De vuelta a la vida civil y en la necesidad de subsistir pasó por innumerables empleos. Fue dependiente en comercios, mozo, empleado de Correos, trabajador de Astilleros, guardia en un establecimiento penal… así hasta que entró en su vida la venta ambulante de café. “Como tener solamente un trabajo no me alcanzaba, un muchacho amigo que ya era cafetero me ofreció empezar a salir con él. Y aunque yo nunca había vendido nada en la calle me largué por necesidad. Tenía 32 años y en ese tiempo se trabajaba muy bien. Había muchos cafeteros en el centro: sólo en la zona donde andaba yo éramos unos ocho o diez”, recuerda Juan.
A fuerza de cordialidad y buen humor, Juan logró de entrada hacerse entre comerciantes y oficinistas una clientela leal; de hecho, algunos de ellos hace décadas que lo esperan cada mañana para que les lleve el café. “Tengo la suerte de que no necesito dormir demasiado y me gusta conversar: cuando tengo que hacer una cola, si no engancho al de adelante engancho al de atrás para sacarle charla”, cuenta al explicar cómo ha conseguido subsistir tanto años en un oficio en extinción.
“Además tengo la suerte de que mucha gente me ayuda -dice luego como reparando una ingratitud-: me permiten dejar la bicicleta en la zona de la Estación para no tener que venir pedaleando todos los días desde Altos de San Lorenzo, hasta el centro, y también para poder preparar los sánguches acá.

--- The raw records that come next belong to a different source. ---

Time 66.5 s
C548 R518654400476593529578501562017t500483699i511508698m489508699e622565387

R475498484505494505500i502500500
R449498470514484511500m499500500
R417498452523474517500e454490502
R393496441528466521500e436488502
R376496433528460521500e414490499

De esa manera me alcanza con levantarme a las cinco y media para preparar el café en casa, pasar a buscar la bicicleta y arrancar”.
Aunque su ronda de venta (que hoy se concentra en 7 entre 46 y 48) concluye habitualmente alrededor de la una, el trabajo para él no termina hasta un par de horas después. “Siempre hay algo que comprar para el día siguiente”, explica Juan, quien recién entonces vuelve a su casa en Altos de San Lorenzo donde Coca, su esposa, lo espera para almorzar.
“He tendido la suerte de que en todos los lugares donde estuve coseché amigos y que las personas que me conocieron me siguen saludando, lo que siempre me produce mucha satisfacción”, dice Juan de visita en la redacción de El DIA junto a uno de sus dos bisnietos, Tomás.
Defensor de modales un poco en desuso, una de las cosas que más sorprende a Juan es que se haya perdido un poco la costumbre del saludo. “No cuesta nada -dice-, como tampoco cuesta nada abrirle la puerta al otro, ceder el paso, ser un poco galante, no atropellar. No digo que hoy todo el mundo sea así -aclara luego-: si se fija bien, va a ver que los que más saludan son los jóvenes; suben al micro y siempre saludan al chofer”.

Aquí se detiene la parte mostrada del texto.